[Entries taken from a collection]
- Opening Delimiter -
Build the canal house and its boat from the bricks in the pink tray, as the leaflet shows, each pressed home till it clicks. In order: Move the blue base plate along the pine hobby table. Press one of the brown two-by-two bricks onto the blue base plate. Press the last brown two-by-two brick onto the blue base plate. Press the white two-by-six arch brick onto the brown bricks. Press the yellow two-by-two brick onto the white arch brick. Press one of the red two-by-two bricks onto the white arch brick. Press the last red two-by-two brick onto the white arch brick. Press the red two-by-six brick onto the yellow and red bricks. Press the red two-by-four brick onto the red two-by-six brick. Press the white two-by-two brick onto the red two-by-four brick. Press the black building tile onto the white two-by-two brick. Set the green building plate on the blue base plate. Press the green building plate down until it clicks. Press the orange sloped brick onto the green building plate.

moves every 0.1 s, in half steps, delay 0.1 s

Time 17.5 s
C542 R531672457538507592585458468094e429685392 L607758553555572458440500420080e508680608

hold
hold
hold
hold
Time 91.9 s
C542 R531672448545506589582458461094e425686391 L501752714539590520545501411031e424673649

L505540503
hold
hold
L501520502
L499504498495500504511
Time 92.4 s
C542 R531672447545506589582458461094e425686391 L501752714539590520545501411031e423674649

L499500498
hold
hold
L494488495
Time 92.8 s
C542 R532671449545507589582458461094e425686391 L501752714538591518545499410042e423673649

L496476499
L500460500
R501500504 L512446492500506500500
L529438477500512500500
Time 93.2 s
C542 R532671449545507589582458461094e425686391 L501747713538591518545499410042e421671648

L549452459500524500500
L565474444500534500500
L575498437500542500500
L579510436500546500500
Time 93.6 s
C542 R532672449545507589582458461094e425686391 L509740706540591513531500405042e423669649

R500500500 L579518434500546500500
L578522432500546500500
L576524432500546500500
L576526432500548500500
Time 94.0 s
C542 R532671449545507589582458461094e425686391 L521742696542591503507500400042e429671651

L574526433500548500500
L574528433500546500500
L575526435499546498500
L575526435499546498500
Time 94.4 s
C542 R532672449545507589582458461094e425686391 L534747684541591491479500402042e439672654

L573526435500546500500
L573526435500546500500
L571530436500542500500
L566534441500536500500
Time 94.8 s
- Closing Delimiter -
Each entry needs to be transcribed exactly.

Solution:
Build the canal house and its boat from the bricks in the pink tray, as the leaflet shows, each pressed home till it clicks. In order: Move the blue base plate along the pine hobby table. Press one of the brown two-by-two bricks onto the blue base plate. Press the last brown two-by-two brick onto the blue base plate. Press the white two-by-six arch brick onto the brown bricks. Press the yellow two-by-two brick onto the white arch brick. Press one of the red two-by-two bricks onto the white arch brick. Press the last red two-by-two brick onto the white arch brick. Press the red two-by-six brick onto the yellow and red bricks. Press the red two-by-four brick onto the red two-by-six brick. Press the white two-by-two brick onto the red two-by-four brick. Press the black building tile onto the white two-by-two brick. Set the green building plate on the blue base plate. Press the green building plate down until it clicks. Press the orange sloped brick onto the green building plate.

moves every 0.1 s, in half steps, delay 0.1 s

Time 17.5 s
C542 R531672457538507592585458468094e429685392 L607758553555572458440500420080e508680608

hold
hold
hold
hold
Time 91.9 s
C542 R531672448545506589582458461094e425686391 L501752714539590520545501411031e424673649

L505540503
hold
hold
L501520502
L499504498495500504511
Time 92.4 s
C542 R531672447545506589582458461094e425686391 L501752714539590520545501411031e423674649

L499500498
hold
hold
L494488495
Time 92.8 s
C542 R532671449545507589582458461094e425686391 L501752714538591518545499410042e423673649

L496476499
L500460500
R501500504 L512446492500506500500
L529438477500512500500
Time 93.2 s
C542 R532671449545507589582458461094e425686391 L501747713538591518545499410042e421671648

L549452459500524500500
L565474444500534500500
L575498437500542500500
L579510436500546500500
Time 93.6 s
C542 R532672449545507589582458461094e425686391 L509740706540591513531500405042e423669649

R500500500 L579518434500546500500
L578522432500546500500
L576524432500546500500
L576526432500548500500
Time 94.0 s
C542 R532671449545507589582458461094e425686391 L521742696542591503507500400042e429671651

L574526433500548500500
L574528433500546500500
L575526435499546498500
L575526435499546498500
Time 94.4 s
C542 R532672449545507589582458461094e425686391 L534747684541591491479500402042e439672654

L573526435500546500500
L573526435500546500500
L571530436500542500500
L566534441500536500500
Time 94.8 s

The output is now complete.